Stats SA will publish South Africa’s latest consumer inflation figures next week (17 April), with economists expecting another tough month for anyone looking for pricing relief.

Inflation in February came in slightly higher than expectations at 5,.6%, moving in the opposite direction of the target (4.5%) set by the South African Reserve Bank (SARB).

The CPI print has been slowly ticking higher in 2024 and has been above the 5.0% YoY mark since September 2023.

For March, economists expect the rate to once again be above 5.0%, but slightly lower than in February, with Nedbank predicting a 5.5% landing.

“We forecast consumer inflation to edge to 5.5% after surprising at 5.6% in February from 5.3% (in January),” the bank said.

In March, consumer prices are expected to have increased by 0.9%, continuing to be driven mainly by fuel prices.

The petrol price increased again by 5.2% mom in March following a 3.3% rise in February, with the rise reflecting the elevated price of Brent crude oil, which outweighed the effect of the modest appreciation of the rand/dollar exchange rate over the month.

“This pushed the yoy growth in the petrol price to around 6% from 5.5%,” Nedbank said.
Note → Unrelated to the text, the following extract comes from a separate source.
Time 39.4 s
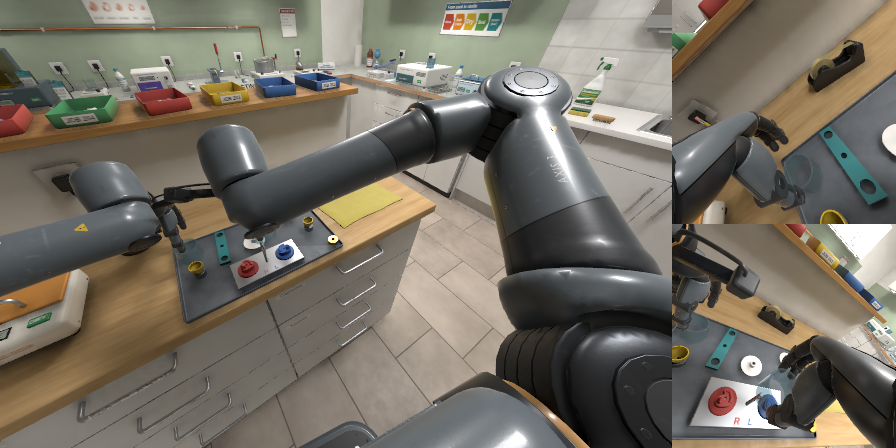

The group said that March is a heavier survey month, with items such as actual rentals for housing, owners’ equivalent rent, electricity and other fuels, school and university fees, as well as local bus fares scheduled for the survey.

These will likely contribute to the monthly and annual price increases. However, it added that further moderation in food prices should help counter these increases.

Economists at the Bureau for Economic Research (BER) said that March’s inflation figure should come in lower than February, positing that February is also likely to be the peak rate for 2024 (with the caveat that inflation is unlikely to dip below 5.0% until the second half of the year).

“A hefty petrol price increase (in March) likely supported the m-o-m rate in the overall CPI. However, due to a higher base, headline CPI is expected to have moderated very slightly,” the BER said.

Investec chief economist Annabel Bishop said that South Africa is currently facing inflationary pressure on several fronts, including fuel prices, food prices and taxes – and while the March print is likely to be lower than some projections, the SARB is still likely to view it as unfavourable.

This is key to prospects for interest rate cuts in South Africa this year, with the growing narrative being that they will remain higher for longer – with some even betting that the cutting cycle will not happen in 2024 at all.

“March will also see some pressure from sin tax increases in the budget as the prices of alcohol and tobacco products rose – although there is a slight statistical base effect which will exert some, although not much, downwards pressure,” Bishop said.

“Looking forward, the risks are tilted to the upside for inflation for the year as a whole, from both food and fuel prices for SA. Underlying inflationary pressures have strengthened, all of which support the delay in SA’s interest rate cut cycle.”